Tokyo is famous for a lot of things, and beautiful nature is definitely not one of them. When we get different quality of life rankings from (mostly) American expat consultancy groups we tend to hear how many square meters of parks there are per inhabitant in all major cities around the world and usually Chinese and Japanese cities rank at the rock bottom of those. In fact, the only Japanese city that I can think of that even comes close to having a reasonable amount of park space would be Nara, but even Nara can’t compete to European or North American cities.
But park space per inhabitant is not all that counts my friends! One thing many of these rankings fail to consider is the travel distance from park to home, and if you consider that, there are major parks within 15 minutes on the bus or train from almost all Tokyo homes. I have one major park within walking distance (15 minutes on foot) and two other huge parks within 15 minutes on the train or subway. Not bad!
So, if you are in Tokyo and interested in experiencing a little bit of greenery, the place where you get most bang for your bucks is without doubt the Shinjuku Gyoen (新宿御苑). It is huge, and just walking through all of it will take qute some time. It is one of Tokyo’s imperial gardens but it was completely destroyed in May 1945 during the intense fire bombing of Tokyo at the end of the war.
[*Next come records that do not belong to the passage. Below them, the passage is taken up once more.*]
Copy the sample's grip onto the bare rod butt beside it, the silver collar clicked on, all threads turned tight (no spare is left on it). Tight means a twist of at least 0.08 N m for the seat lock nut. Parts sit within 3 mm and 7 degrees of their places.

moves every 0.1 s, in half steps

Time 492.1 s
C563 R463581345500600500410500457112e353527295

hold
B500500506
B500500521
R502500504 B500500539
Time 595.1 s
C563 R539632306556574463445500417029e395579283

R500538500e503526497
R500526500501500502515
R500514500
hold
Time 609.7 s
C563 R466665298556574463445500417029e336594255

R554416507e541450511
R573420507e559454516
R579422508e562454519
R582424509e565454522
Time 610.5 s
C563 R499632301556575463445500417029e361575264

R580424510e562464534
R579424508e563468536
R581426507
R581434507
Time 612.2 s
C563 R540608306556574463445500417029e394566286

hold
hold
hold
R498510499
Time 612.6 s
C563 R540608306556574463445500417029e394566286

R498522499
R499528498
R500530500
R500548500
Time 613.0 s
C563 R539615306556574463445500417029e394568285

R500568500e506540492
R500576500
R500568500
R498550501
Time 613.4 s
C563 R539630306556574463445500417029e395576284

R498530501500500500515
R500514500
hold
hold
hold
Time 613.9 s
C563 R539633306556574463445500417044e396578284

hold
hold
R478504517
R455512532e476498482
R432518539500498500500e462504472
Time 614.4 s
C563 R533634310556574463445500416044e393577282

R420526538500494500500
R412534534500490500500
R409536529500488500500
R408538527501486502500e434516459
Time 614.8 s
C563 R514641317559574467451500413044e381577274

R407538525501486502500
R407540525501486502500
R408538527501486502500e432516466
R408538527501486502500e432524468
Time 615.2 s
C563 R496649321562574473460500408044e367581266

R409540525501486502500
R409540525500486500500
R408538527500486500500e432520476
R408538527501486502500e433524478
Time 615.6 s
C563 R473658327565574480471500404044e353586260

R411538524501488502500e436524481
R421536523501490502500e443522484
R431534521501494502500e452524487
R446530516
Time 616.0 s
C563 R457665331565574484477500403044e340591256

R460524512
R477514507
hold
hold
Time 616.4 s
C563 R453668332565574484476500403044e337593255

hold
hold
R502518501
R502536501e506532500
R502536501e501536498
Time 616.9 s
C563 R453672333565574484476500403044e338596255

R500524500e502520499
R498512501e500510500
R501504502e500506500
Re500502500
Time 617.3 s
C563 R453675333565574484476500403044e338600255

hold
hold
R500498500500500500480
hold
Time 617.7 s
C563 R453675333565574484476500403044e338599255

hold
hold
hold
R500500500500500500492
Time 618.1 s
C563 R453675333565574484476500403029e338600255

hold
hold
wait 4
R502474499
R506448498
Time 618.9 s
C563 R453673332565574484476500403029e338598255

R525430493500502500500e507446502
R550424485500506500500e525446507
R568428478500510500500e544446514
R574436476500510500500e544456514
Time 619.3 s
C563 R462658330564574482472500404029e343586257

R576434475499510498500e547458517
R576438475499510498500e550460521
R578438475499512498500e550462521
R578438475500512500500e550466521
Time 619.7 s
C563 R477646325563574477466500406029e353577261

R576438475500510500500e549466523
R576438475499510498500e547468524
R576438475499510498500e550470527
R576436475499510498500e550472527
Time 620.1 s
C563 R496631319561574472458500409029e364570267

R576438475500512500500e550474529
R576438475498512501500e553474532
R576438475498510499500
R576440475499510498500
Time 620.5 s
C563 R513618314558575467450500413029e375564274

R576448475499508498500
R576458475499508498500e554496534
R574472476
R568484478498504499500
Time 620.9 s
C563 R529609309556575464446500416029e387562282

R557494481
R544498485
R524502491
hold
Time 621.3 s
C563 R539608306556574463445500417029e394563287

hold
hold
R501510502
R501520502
When it reopened in 1949 it was as a public park and it is now open most days of the year, during daytime hours only. One of the main attractions of the park is that it is actually not free to enter, you’ll have to pay 200 yen for the privilege. 200 yen is about half a Starbucks latte. In return, you get 58.3 acres of French, Japanese, English and Nature gardens divided in two Tokyo wards, Shibuya ward and Shinjuku ward. The Shinjuku Gyoen is easily one of the most well managed larger public parks in the world. As a photographer I often meet people interested in using the park as place for photo shoots, and although photography is allowed in the park, light stands and bouncers are not, unless you can find a way to do it undetected, which is not that hard if you are a little sneaky.
As I have stated many times on this blog, nature photography is absolutely not my thing and I think these pictures prove it. I shot these with my trusty old Nikkor 20mm f2.8 and put a POL-C filter on to get the sky properly. Interestingly, the large building in the last photo is the NTT Docomo Yoyogi Building which also happens to be the tallest clock tower in the world (right until the rather amazing Abraj Al Bait Towers in Mecca or completed). It is the third tallest building in Tokyo (at 240m) and despite the prime location it is closed to the public and used primarily as a technical installation for cell phone services in the greater Tokyo area. You can tell that it is modeled on the Empire State building in New York, following a grand tradition of building and places inspired by landmarks in the Big Apple.